We hypothesized that turtles who exhibited higher levels of boldness would also exhibit higher rates of movement because frequent relocation would be needed to track shifting patches of sunlight and because movement could constitute a risky behavior and, thus, ought to be correlated with boldness. Moreover, boldness and general activity levels are often correlated in other animals, forming a behavioral syndrome (Wilson and Godin 2009), and larger home ranges have been previously documented in bolder individuals of other species (e.g., Spiegel et al. 2017). This hypothesis was not supported by our data. This may indicate that movement behavior is unrelated to boldness, or bold turtles could actually be more active and mobile but restrict these movements to similar home range areas as shy turtles. However, our ability to draw conclusions from these data is limited by how we quantified the movements of the turtles. By measuring the linear distance between consecutive coordinates collected several days apart, we failed to account for any non-linear movements, which can lead to dramatically underestimated path lengths (Rowcliffe et al. 2012). Future efforts to evaluate the relationship between personality and movement behavior should employ either more frequent relocations of turtles by telemetry or GPS loggers to record positional data at regular intervals (Hebblewhite and Haydon 2010).

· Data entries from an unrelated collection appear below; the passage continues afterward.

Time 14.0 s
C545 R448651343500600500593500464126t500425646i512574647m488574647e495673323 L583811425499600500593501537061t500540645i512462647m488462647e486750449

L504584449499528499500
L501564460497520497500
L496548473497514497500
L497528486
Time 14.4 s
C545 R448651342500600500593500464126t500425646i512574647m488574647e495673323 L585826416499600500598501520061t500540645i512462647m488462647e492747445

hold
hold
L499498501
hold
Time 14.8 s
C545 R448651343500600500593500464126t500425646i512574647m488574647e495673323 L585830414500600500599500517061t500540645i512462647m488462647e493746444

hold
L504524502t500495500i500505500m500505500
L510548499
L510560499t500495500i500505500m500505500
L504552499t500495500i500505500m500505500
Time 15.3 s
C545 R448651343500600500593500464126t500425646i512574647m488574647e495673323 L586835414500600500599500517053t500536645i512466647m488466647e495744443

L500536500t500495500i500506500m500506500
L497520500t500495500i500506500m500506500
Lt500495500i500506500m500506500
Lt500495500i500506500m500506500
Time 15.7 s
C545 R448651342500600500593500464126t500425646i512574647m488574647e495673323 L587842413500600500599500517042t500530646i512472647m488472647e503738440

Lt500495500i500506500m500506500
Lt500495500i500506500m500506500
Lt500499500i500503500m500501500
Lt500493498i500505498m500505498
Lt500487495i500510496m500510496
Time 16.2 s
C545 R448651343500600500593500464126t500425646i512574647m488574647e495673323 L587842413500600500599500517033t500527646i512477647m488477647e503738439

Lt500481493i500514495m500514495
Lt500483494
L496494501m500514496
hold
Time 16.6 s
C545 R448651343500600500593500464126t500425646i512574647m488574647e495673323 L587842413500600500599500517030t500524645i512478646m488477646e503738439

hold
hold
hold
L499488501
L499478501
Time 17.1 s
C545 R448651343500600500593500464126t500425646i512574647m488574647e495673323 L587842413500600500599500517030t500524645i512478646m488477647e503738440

Personality in terrestrial ectotherms, namely non-avian reptiles and adult amphibians, has not been examined as extensively as it has in other vertebrates (but see: Brodie and Russell 1999; López et al. 2005; Stapley 2006; Cooper 2009; Carter et al. 2010, 2016; Mafli et al. 2011; Wilson and Krause 2012; Citadini and Navas 2013; González-Bernal et al. 2014; Kuo et al. 2015; Stahlschmidt et al. 2016; Riley et al. 2017; Šimková et al. 2017; Siviter et al. 2017). Our study adds to the nascent understanding of behavioral differences in this group of animals. Specifically, we suggest that the emergence behavior of box turtles in response to the stress-inducing experience of human handling and confinement is highly variable among individuals and stable within individuals, and such variation in boldness could be maintained by a trade-off between thermoregulation and predation risk. The concept of a trade-off between growth and mortality is well-established as a potential contributor to the persistence of interindividual variation in boldness, but this present study demonstrates how this trade-off may be uniquely manifested in terrestrial ectotherms faced with a thermally challenging environment. Continued work in reptiles and amphibians may reveal whether this is a general pattern within these taxa and thus expand our understanding of the evolution of animal personality.